COVID-19 updates: 52,635 confirmed cases, 1,501 deaths in Washington state
The number of coronavirus cases has surpassed 52,000 in Washington state. As of Saturday, masks or face coverings are required in all indoor, common spaces and outdoors where it is not possible to remain six feet away from others. Check below for more updates.
Follow live updates today below.
Sunday, July 26
6:33pm – Health officials say there have been 52,635 confirmed cases of coronavirus in Washington state, out of 919,347 tests. That’s a rate of 5.7% positive tests. The state says 1,501 people have died from the virus — that’s seven more than Saturday.
3:55pm – MyNorthwest has put together a reopening tracker so that it’s easier to compare districts’ plans as they develop. Many districts are trying to solidify their plans early so that families have time to prepare. This tracker will change as they meet those deadlines.
8:21am – Chris Milton, a friend of host Gee Scott, is recovering from COVID and feels lucky to be alive. He’s been battling COVID-19 for the last three weeks, and joined the Gee & Ursula Show on KIRO Radio to share his experience.
“I’ve gone from not wanting to shower for over a week to not eating at all for almost three weeks, to just laying down and feeling yourself just sink away,” Milton said. Read more.
Saturday, July 25
4:18pm – The state Department of Health is reporting a total of 51,849 confirmed COVID-19 cases and 1,494 deaths statewide. This marks an increase of 1,025 cases since Friday’s report. The state also removed one death from its official tally.
2:50pm – A bit lost in Gov. Inslee’s Thursday announcement of tighter restrictions was a new expansion to the statewide mask mandate that takes effect Saturday. Masks or face coverings must now be worn in all common areas, including in elevators, hallways, university housing, hotels, motels, and assisted living facilities. Read more.
11:32am – Governor Inslee has issued new restrictions in Washington state on bars, restaurants, weddings, funerals and gyms. Co-host of KIRO Nights Mike Lewis joins reporter Aaron Granillo to talk about the impact in a very real way, since he owns a bar himself. Listen here.
Friday, July 24
4:29pm – The Centers for Disease Control released an update on Thursday titled, “The Importance of Reopening America’s Schools this Fall.”

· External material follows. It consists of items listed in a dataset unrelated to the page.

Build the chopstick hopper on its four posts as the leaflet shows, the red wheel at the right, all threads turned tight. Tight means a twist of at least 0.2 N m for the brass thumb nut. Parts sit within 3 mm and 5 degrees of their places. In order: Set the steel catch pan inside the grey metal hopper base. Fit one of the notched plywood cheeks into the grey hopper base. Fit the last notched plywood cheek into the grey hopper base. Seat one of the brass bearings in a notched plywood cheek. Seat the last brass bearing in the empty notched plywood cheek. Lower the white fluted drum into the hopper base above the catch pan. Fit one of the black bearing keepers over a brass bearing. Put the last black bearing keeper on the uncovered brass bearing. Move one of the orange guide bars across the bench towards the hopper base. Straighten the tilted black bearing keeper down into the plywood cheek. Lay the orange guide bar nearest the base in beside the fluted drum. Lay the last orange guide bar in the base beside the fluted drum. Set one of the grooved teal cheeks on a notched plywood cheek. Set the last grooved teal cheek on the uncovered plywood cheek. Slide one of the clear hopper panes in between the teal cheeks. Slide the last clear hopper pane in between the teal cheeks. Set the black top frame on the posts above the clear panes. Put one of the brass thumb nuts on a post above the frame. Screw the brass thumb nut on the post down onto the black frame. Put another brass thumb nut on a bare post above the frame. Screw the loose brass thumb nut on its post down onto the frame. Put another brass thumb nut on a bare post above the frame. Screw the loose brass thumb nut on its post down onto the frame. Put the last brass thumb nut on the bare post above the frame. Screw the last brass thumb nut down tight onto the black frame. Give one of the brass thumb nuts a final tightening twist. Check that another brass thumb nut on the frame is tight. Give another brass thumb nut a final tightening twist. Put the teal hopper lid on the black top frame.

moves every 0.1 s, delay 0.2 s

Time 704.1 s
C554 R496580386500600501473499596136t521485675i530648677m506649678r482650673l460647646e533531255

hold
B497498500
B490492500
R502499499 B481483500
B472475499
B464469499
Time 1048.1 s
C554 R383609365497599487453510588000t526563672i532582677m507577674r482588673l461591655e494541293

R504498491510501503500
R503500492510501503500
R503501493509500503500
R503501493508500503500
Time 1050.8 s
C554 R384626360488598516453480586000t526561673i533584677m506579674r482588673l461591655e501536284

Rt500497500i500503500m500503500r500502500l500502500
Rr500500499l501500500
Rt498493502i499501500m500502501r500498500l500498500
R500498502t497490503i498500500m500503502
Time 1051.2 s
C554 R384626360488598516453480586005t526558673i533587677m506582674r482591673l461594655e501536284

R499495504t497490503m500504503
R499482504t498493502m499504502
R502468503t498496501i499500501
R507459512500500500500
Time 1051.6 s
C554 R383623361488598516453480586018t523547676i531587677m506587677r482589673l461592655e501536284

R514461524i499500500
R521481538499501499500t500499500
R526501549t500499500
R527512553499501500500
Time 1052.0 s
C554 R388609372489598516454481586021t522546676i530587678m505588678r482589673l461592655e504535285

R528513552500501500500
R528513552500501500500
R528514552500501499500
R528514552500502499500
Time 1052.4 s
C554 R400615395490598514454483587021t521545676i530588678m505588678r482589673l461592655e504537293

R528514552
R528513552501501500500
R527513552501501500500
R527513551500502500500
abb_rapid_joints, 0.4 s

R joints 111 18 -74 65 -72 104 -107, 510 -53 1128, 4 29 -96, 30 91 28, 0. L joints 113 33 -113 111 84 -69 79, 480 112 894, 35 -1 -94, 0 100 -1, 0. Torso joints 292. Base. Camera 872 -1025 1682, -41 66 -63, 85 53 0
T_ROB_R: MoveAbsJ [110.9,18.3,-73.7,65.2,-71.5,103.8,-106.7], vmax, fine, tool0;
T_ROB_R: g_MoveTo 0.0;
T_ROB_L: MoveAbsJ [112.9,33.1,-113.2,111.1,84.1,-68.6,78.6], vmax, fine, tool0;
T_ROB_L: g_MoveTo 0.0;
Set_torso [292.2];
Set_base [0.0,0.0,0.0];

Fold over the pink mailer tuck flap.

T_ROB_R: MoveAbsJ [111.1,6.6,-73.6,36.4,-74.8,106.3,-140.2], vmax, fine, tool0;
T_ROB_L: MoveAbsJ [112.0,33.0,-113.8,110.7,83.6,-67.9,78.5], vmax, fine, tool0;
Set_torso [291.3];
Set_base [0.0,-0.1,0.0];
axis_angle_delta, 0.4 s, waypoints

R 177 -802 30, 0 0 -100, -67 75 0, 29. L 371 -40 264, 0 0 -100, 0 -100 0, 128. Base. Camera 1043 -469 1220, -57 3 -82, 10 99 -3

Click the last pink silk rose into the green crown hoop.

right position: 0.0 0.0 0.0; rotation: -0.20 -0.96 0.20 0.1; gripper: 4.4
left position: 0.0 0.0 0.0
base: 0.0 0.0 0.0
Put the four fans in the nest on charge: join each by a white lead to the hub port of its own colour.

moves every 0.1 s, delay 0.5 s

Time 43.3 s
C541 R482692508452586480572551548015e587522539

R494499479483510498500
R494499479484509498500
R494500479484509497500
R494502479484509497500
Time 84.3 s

In the conclusion, the CDC states: “The best available evidence from countries that have opened schools indicates that COVID-19 poses low risks to school-aged children, at least in areas with low community transmission, and suggests that children are unlikely to be major drivers of the spread of the virus.”
3:27pm – Health officials say there are 50,824 positive cases of coronavirus in Washington state, with 883,982 tests conducted. That’s a rate of 5.7% of positive tests. The state says 1,495 people have died from the virus. So far, 5,301 people have been hospitalized.
2:03pm – Nearly half of Americans whose families experienced a layoff during the coronavirus pandemic now believe those jobs are lost forever, a new poll shows, a sign of increasing pessimism that would translate into roughly 10 million workers needing to find a new employer, if not a new occupation. Read more from the AP.
12:35pm – It seems like every week we’re hearing about potential coronavirus vaccine trials and there are numerous therapies being explored. Are any of them promising developments? Read more.
7:59am – People will be able to walk, roll, and bike on Seattle’s Lake Washington Boulevard from July 24 to Sept. 8, 2020, with the possibility of extending it through the end of September. The city ran a 5-day pilot of the “Keep Moving Street” in June and received positive feedback from the community. The goal of opening this street is to provide people with more exercise and recreational options close to home, while being able to stay 6 feet apart from others.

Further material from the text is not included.